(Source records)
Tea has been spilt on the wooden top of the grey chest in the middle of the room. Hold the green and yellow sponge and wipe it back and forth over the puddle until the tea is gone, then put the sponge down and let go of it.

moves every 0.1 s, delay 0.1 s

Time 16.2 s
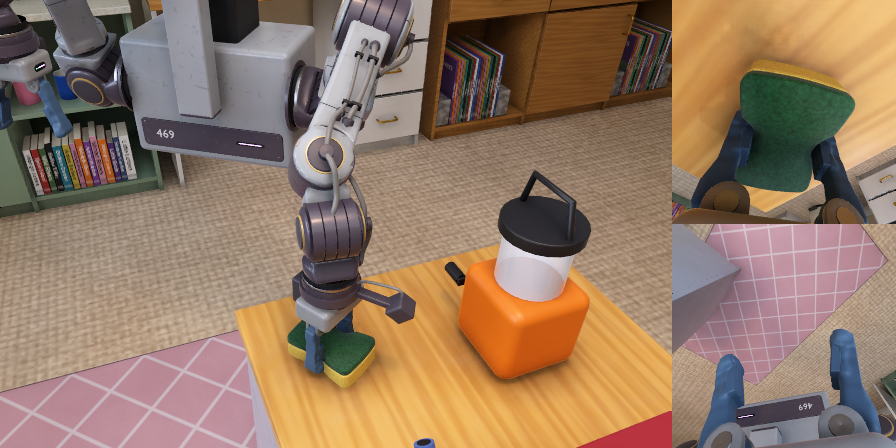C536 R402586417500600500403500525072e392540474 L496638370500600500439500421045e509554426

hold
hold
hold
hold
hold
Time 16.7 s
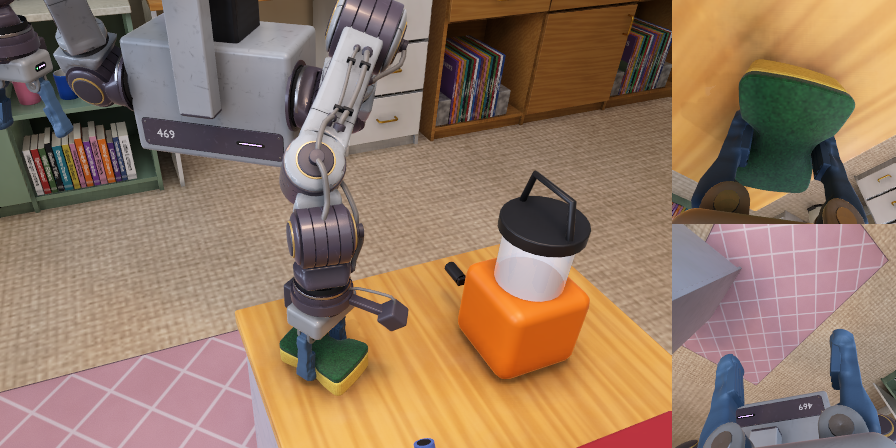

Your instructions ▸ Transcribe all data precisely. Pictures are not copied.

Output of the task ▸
Tea has been spilt on the wooden top of the grey chest in the middle of the room. Hold the green and yellow sponge and wipe it back and forth over the puddle until the tea is gone, then put the sponge down and let go of it.

moves every 0.1 s, delay 0.1 s

Time 16.2 s
C536 R402586417500600500403500525072e392540474 L496638370500600500439500421045e509554426

hold
hold
hold
hold
hold
Time 16.7 s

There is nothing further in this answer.